Thanks to her new awareness, Garza belatedly discovered natural family planning which, she thinks, is much more in tune with the woman’s nature than artificial birth control. Her patients learn to follow the rhythms of their bodies instead of “messing with nature.”
As a doctor, she would like to see widespread education in natural family planning in San Antonio, as well as a deeper concern for nutrition, exercise and spiritual health. At the same time, she would like to encourage more women to stay home with their children, even though as a single mom, she wasn’t able to do it.”Single motherhood was a challenge,” admits Garza, who has just become a grandmother at 48. “My only regret is that I wasn’t able to stay at home with my daughter as she was growing up.”
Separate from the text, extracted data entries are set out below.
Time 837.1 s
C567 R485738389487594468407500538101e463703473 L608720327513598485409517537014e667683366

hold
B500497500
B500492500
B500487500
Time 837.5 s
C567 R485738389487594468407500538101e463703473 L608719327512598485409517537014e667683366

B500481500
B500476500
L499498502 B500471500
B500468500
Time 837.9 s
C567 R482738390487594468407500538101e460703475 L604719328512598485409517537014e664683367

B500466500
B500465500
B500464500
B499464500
The first thing one notices upon entering Mary Finch’s classroom at Timberwilde Elementary School is an aquarium tank with no water. That’s where the veteran teacher and her gifted-and-talented students raise monarch butterflies. “It teaches them respect for life, and it’s great fun,” says Finch, who has been a teacher since 1966. The metamorphosis from caterpillar to cocoon to butterfly fascinates the children, but the crowning moment comes when the entire class gathers to release the newly winged creatures into the air. Last year, they raised 870 specimens and sent photos of the children releasing them to the families of the New York firefighters who died on 9/11. “According to an Indian legend, the soul of the departed loved one continues to live in a butterfly,” explains Finch. At the time when teachers are leaving the profession complaining about low pay and difficult students, Finch, who has a master’s degree in educational administration, decided to stay in the classroom rather than join the managerial ranks.
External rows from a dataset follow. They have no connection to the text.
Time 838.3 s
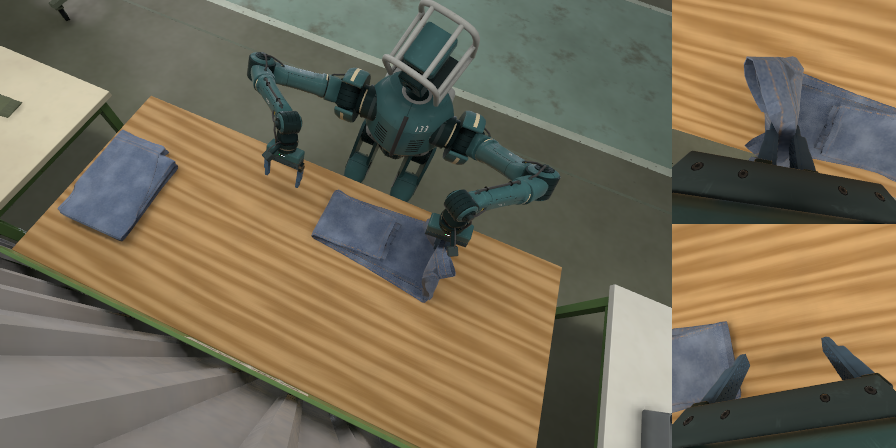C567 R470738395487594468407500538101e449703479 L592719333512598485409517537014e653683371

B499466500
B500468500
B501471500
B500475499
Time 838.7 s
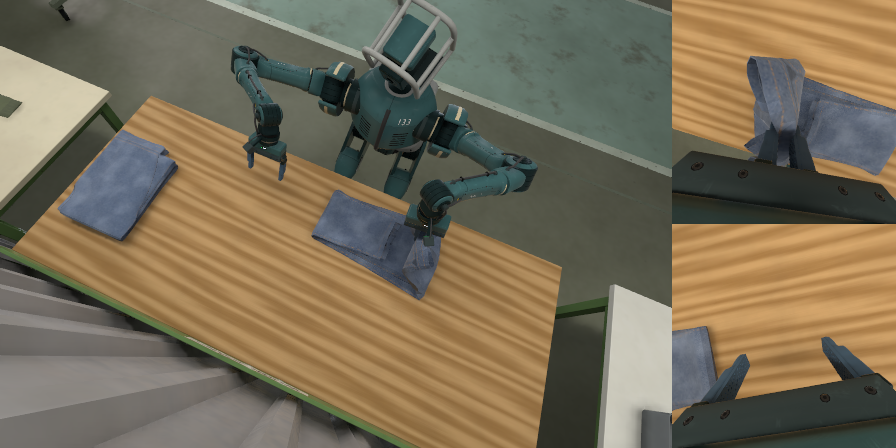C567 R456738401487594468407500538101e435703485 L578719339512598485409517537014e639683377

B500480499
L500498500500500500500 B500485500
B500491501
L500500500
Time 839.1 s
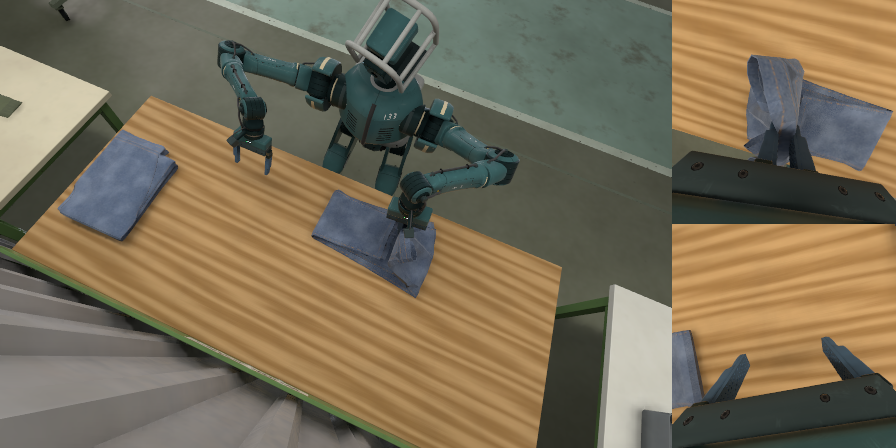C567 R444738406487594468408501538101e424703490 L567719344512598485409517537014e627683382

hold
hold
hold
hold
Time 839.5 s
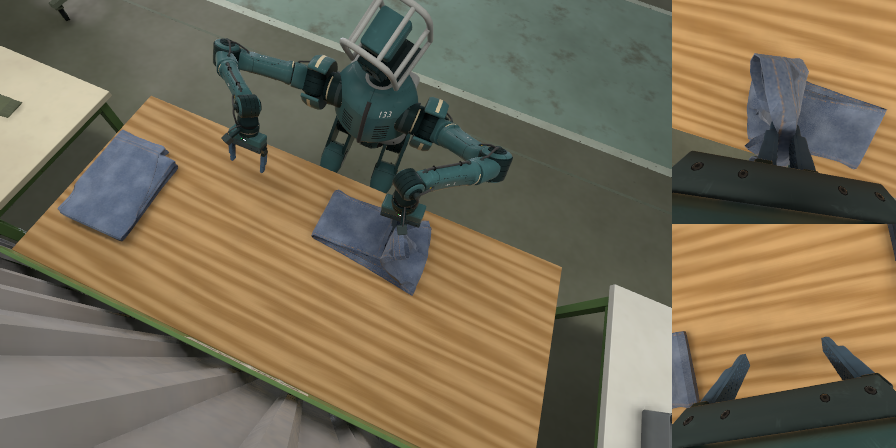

“The children need us,” she says. “Currently, as a teacher in the gifted-and-talented program, I have the best students in terms of being educable, but even these children can be very needy. The suicide rate among gifted kids in high school is high. My job as a teacher is to provide guidance for them. We need them as the leaders of the future.” For Finch, teaching is more a mission than a job. Even when she had to move from place to place with her Army officer husband, she kept teaching in all those places, earning recognition as Teacher of the Year on several occasions. Some 15 years ago, she realized the value of computers for drill and practice and also as a research tool, and made it her business to educate herself and her colleagues in the use of computer technology. In 1998, the Northside district named her the Technology Facilitator of the Year, and in 2000, she expanded her techno-scientific knowledge by taking part in NASA’s Educators Workshop at the Dryden Flight Research Center in California.
Following her husband Alfred’s retirement from the military, the couple chose to settle in San Antonio only after careful research. They like the mixture of cultures and the comfortable balance between urban amenities and the proximity of rural areas. One of their daughters also is a teacher in the Northside district.As an educator, Finch also appreciates kid-friendly institutions such as the Witte Museum, the Children’s Museum and the Challenger Center at Randolph AFB. But there is one thing she would like to change in her district and citywide.”At present, there are no part-time positions for teachers and yet, there is a need for that, especially for older, master professionals who could help nurture and inspire the younger colleagues,” she says.So, what makes a great teacher? “It’s a question of attitude and passion, not of technique,” she answers. “If you have the passion the children feel it, and when you have their hearts, it’s not a big step to getting their minds.”